Еще бы не сильное, когда одно только появление красавицы Настасьи Филипповны вызывает «столбняк», «онемение» (у Гани Иволгина); князь Мышкин «остолбенел на месте», на Рогожина «вид ее произвел необыкновенное впечатление, он так побледнел, что даже губы его посинели» (117). Его влечет к ней как к «магниту», как к «божеству какому-то».

Достоевский, как видим, тоже вкладывал исключительный смысл в обличье прекрасной женщины. Заметим, что и обычного вида женщине писатель придавал важное значение, полагая, что «в ней заключена одна наша огромная надежда, один из залогов нашего обновления».

Впрочем, не всем эта идея открывается. Часто на красоту люди смотрят с вожделением, стремясь завладеть ею. Натурами эгоистическими и страстными овладевает слепая решимость «соблазна», при этом, действуя сообразно инстинкту, они не способны оценить подлинное совершенство «предмета», проявляя в погоне за внешней красотой лишь собственную духовную ущербность. Так, о Настасье Филипповне до появления в ее жизни князя Мышкина сказано: «О красоте ее знали все, но и только…»

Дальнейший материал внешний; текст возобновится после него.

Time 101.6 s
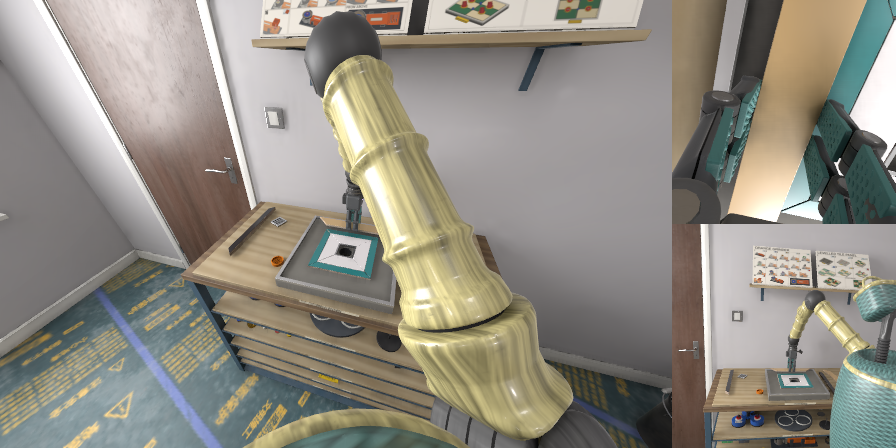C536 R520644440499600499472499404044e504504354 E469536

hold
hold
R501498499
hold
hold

И в самом деле, болен своей страстью Рогожин, который, обращаясь к Настасье Филипповне «со смелостью приговоренного к казни», готов служить своей «королеве», но по сути не понимает ее, не чувствует причин ее внутреннего разлада, он ослеплен лишь ее незаурядной внешностью и экзальтированным поведением. Ганя, будучи женихом Настасьи Филипповны, пребывает в комической «трусливой потерянности» и по-настоящему озабочен лишь собственной корыстью. Для Тоцкого красота Настасьи Филипповны – то источник наслаждения, то предмет щегольства, то досадное излишество. Но, очевидно, что все они, да и остальные тоже, стремятся использовать лишь ее телесную прелесть, не придавая никакого значения ее душе, не пытаясь разгадать эту "фантастическую» женщину, не видя никакого смысла в том разительном контрасте, который ошеломил князя в лице Настасьи Филипповны.

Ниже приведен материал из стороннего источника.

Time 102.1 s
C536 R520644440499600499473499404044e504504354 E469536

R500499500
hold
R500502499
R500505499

Между тем главное, что поразило Мышкина при взгляде на портрет Настасьи Филипповны, а затем и при их личном знакомстве, – это трагический разлад между «необъятной гордостью, презрением, почти ненавистью», отпечатавшимися на этом необыкновенном по своей красоте лице, и доверчивостью, простодушием, детскостью, свидетельствующими о внутреннем конфликте и неизбежности страданий. Волна сострадания подхватила и увлекла князя, побудила его целовать портрет прекрасной мученицы.

При личной встрече реакция была еще острее. Князь «отступил в изумлении, весь даже вздрогнул» (105) – так сильно, даже невыносимо было впечатление от этой ослепляющей красоты, так испуган был князь глубоким контрастом между божественным совершенством ее облика и нарочитой вульгарностью поведения. Трагедию предвидел князь в этом разладе, трагедию, участником которой он уже не мог не быть. Глубинная, почти родственная связь, которую Мышкин и Настасья Филипповна при первой же встрече ощутили друг к другу, – это как бы забытые, но сразу узнанные сердцем духовные узы, о которых всегда мечтается человеку, но в существовании которых разочаровавшийся и отчаявшийся человек так легко склонен усомниться. Чуть позже Настасья Филипповна признается князю: «Разве я сама о тебе не мечтала? Это ты прав, давно мечтала, еще в деревне у него (у Тоцкого – Н.Т.), пять лет прожила одна-одинехонька; думаешь-думаешь, бывало-то, мечтаешь-мечтаешь, – и вот все такого, как ты, воображала, доброго, честного, хорошего и такого же глупенького…» (176) Это она скажет чуть позже – на своем позорном сватанье, а при первой встрече с князем она просто опознает его каким-то внутренним зрением: «Право, где-то я видела это лицо!»